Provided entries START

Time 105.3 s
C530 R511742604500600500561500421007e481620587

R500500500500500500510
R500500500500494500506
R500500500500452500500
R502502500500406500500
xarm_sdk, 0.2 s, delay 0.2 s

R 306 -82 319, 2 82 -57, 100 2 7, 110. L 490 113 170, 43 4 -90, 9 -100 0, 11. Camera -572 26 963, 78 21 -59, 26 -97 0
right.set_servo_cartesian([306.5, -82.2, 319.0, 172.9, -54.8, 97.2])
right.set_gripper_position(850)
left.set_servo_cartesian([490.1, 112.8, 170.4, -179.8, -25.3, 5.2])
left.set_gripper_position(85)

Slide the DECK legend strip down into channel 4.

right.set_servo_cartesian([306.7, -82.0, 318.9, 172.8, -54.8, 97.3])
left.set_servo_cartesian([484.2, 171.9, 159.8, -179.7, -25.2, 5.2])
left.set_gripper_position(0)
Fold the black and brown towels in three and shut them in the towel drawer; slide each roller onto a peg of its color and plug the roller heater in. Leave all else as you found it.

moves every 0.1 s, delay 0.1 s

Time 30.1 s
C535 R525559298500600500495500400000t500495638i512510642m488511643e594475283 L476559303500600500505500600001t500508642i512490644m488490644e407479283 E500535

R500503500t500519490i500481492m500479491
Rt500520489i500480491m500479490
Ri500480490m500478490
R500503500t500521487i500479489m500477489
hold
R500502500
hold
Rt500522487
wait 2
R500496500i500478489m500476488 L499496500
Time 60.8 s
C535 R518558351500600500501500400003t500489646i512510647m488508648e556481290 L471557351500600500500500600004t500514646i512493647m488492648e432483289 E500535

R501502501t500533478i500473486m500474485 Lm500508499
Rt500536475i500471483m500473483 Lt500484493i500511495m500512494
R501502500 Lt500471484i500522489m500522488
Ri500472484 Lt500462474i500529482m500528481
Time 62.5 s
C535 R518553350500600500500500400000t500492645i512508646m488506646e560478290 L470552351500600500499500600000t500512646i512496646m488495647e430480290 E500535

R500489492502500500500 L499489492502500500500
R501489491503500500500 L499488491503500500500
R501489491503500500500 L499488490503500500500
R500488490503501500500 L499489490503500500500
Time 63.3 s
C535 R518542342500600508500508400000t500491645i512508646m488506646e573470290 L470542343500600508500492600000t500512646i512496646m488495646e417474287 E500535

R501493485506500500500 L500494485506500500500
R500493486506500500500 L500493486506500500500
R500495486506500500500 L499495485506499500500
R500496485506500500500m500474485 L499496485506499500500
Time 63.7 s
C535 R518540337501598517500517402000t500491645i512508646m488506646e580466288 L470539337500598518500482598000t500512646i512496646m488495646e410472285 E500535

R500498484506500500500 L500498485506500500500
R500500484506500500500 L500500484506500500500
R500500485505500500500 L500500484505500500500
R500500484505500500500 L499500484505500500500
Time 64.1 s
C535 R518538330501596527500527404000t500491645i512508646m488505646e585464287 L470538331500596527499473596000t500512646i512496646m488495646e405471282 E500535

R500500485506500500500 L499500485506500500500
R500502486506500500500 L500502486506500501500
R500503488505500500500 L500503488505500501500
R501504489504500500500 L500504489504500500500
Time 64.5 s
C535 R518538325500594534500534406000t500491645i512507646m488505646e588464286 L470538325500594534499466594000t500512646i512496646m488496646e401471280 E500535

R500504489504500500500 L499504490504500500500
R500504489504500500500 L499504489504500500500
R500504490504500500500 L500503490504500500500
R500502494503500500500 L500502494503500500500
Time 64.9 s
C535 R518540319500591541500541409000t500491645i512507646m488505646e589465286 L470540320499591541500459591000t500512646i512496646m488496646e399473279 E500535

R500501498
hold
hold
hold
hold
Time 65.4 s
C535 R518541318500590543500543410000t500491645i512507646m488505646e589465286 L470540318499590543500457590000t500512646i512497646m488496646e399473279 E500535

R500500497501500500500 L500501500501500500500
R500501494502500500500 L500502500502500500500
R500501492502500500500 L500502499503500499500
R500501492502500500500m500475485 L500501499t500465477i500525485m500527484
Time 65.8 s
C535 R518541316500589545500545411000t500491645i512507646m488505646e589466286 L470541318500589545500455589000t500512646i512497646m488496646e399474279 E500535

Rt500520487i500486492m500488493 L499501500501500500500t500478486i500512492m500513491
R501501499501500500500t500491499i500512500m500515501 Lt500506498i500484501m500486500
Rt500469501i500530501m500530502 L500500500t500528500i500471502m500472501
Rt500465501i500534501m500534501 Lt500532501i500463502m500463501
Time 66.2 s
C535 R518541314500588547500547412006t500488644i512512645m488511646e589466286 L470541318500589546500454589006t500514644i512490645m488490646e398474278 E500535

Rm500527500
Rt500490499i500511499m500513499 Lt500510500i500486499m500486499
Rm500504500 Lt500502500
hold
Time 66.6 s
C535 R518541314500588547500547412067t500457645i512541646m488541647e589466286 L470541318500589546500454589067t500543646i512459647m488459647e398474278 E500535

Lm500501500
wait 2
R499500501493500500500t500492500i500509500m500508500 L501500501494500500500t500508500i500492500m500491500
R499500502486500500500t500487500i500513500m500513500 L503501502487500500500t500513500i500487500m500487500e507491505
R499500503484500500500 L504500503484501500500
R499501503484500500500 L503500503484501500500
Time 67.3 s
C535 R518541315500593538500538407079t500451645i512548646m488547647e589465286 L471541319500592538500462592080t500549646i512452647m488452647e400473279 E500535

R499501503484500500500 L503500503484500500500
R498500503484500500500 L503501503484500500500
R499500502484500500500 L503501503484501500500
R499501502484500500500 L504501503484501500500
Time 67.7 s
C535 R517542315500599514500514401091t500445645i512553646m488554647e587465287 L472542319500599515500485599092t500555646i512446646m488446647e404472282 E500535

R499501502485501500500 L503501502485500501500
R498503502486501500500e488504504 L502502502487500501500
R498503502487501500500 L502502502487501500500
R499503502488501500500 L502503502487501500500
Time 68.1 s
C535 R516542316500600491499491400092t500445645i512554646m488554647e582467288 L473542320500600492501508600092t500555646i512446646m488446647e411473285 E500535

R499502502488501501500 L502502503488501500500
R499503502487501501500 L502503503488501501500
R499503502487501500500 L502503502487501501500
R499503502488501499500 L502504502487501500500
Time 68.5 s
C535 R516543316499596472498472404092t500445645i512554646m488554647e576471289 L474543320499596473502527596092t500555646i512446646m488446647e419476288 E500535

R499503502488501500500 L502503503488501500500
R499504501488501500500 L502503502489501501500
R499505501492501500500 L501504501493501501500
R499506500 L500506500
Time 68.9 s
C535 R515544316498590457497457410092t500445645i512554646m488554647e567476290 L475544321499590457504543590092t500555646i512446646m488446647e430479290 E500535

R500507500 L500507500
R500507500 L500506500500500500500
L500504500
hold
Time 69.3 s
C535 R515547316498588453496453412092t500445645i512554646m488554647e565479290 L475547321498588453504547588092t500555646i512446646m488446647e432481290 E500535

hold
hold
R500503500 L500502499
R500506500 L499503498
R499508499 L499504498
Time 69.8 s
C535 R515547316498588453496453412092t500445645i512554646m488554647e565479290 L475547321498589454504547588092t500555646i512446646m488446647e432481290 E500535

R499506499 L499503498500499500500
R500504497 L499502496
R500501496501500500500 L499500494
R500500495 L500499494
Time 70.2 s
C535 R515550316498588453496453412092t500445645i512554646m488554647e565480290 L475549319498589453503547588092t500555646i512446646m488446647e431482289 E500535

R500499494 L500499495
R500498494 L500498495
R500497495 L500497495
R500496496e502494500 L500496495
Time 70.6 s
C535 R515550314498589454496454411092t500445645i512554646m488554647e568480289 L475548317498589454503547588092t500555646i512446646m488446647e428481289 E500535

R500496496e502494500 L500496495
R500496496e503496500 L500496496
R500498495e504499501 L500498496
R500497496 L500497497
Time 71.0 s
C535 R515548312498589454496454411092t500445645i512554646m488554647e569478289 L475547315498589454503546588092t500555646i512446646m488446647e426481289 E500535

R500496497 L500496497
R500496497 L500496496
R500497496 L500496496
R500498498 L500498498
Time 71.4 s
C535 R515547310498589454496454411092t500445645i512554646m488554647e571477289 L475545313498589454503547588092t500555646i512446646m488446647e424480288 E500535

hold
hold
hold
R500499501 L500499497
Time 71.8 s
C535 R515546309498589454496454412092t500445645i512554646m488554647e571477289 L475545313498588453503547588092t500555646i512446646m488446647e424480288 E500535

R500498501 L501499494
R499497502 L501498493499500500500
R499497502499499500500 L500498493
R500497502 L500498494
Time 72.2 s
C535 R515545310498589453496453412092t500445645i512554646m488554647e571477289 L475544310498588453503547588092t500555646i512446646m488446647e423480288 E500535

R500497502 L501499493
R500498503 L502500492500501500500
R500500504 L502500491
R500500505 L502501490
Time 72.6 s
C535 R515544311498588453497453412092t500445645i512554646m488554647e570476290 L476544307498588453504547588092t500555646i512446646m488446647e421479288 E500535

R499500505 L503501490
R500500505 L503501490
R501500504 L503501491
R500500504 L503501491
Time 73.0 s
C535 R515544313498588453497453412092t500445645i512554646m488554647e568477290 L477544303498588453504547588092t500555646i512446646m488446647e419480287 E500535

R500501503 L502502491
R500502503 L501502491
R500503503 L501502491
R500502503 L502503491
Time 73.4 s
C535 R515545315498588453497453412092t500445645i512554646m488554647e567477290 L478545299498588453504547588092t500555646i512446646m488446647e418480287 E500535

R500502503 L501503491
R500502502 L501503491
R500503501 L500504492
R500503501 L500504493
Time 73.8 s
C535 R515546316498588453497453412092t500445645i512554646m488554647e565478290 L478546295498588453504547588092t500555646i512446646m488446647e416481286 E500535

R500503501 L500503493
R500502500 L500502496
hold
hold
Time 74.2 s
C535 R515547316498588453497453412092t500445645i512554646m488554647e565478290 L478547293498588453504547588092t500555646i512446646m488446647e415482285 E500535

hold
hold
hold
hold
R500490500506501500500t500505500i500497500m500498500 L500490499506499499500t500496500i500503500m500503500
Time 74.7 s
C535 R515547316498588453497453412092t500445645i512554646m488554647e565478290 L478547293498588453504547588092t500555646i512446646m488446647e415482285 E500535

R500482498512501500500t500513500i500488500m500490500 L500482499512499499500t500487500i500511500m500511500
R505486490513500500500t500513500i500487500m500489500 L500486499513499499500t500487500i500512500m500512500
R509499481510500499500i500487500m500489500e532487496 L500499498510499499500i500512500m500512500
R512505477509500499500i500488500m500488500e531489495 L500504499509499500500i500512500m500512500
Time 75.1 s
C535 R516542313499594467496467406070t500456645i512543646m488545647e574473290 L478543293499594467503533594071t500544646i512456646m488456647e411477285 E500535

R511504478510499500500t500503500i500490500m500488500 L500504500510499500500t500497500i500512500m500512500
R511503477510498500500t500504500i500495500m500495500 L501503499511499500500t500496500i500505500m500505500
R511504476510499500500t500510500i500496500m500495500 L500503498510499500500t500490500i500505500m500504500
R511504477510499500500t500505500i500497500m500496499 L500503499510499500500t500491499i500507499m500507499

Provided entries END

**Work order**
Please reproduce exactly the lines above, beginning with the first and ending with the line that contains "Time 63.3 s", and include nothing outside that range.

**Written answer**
Time 105.3 s
C530 R511742604500600500561500421007e481620587

R500500500500500500510
R500500500500494500506
R500500500500452500500
R502502500500406500500
xarm_sdk, 0.2 s, delay 0.2 s

R 306 -82 319, 2 82 -57, 100 2 7, 110. L 490 113 170, 43 4 -90, 9 -100 0, 11. Camera -572 26 963, 78 21 -59, 26 -97 0
right.set_servo_cartesian([306.5, -82.2, 319.0, 172.9, -54.8, 97.2])
right.set_gripper_position(850)
left.set_servo_cartesian([490.1, 112.8, 170.4, -179.8, -25.3, 5.2])
left.set_gripper_position(85)

Slide the DECK legend strip down into channel 4.

right.set_servo_cartesian([306.7, -82.0, 318.9, 172.8, -54.8, 97.3])
left.set_servo_cartesian([484.2, 171.9, 159.8, -179.7, -25.2, 5.2])
left.set_gripper_position(0)
Fold the black and brown towels in three and shut them in the towel drawer; slide each roller onto a peg of its color and plug the roller heater in. Leave all else as you found it.

moves every 0.1 s, delay 0.1 s

Time 30.1 s
C535 R525559298500600500495500400000t500495638i512510642m488511643e594475283 L476559303500600500505500600001t500508642i512490644m488490644e407479283 E500535

R500503500t500519490i500481492m500479491
Rt500520489i500480491m500479490
Ri500480490m500478490
R500503500t500521487i500479489m500477489
hold
R500502500
hold
Rt500522487
wait 2
R500496500i500478489m500476488 L499496500
Time 60.8 s
C535 R518558351500600500501500400003t500489646i512510647m488508648e556481290 L471557351500600500500500600004t500514646i512493647m488492648e432483289 E500535

R501502501t500533478i500473486m500474485 Lm500508499
Rt500536475i500471483m500473483 Lt500484493i500511495m500512494
R501502500 Lt500471484i500522489m500522488
Ri500472484 Lt500462474i500529482m500528481
Time 62.5 s
C535 R518553350500600500500500400000t500492645i512508646m488506646e560478290 L470552351500600500499500600000t500512646i512496646m488495647e430480290 E500535

R500489492502500500500 L499489492502500500500
R501489491503500500500 L499488491503500500500
R501489491503500500500 L499488490503500500500
R500488490503501500500 L499489490503500500500
Time 63.3 s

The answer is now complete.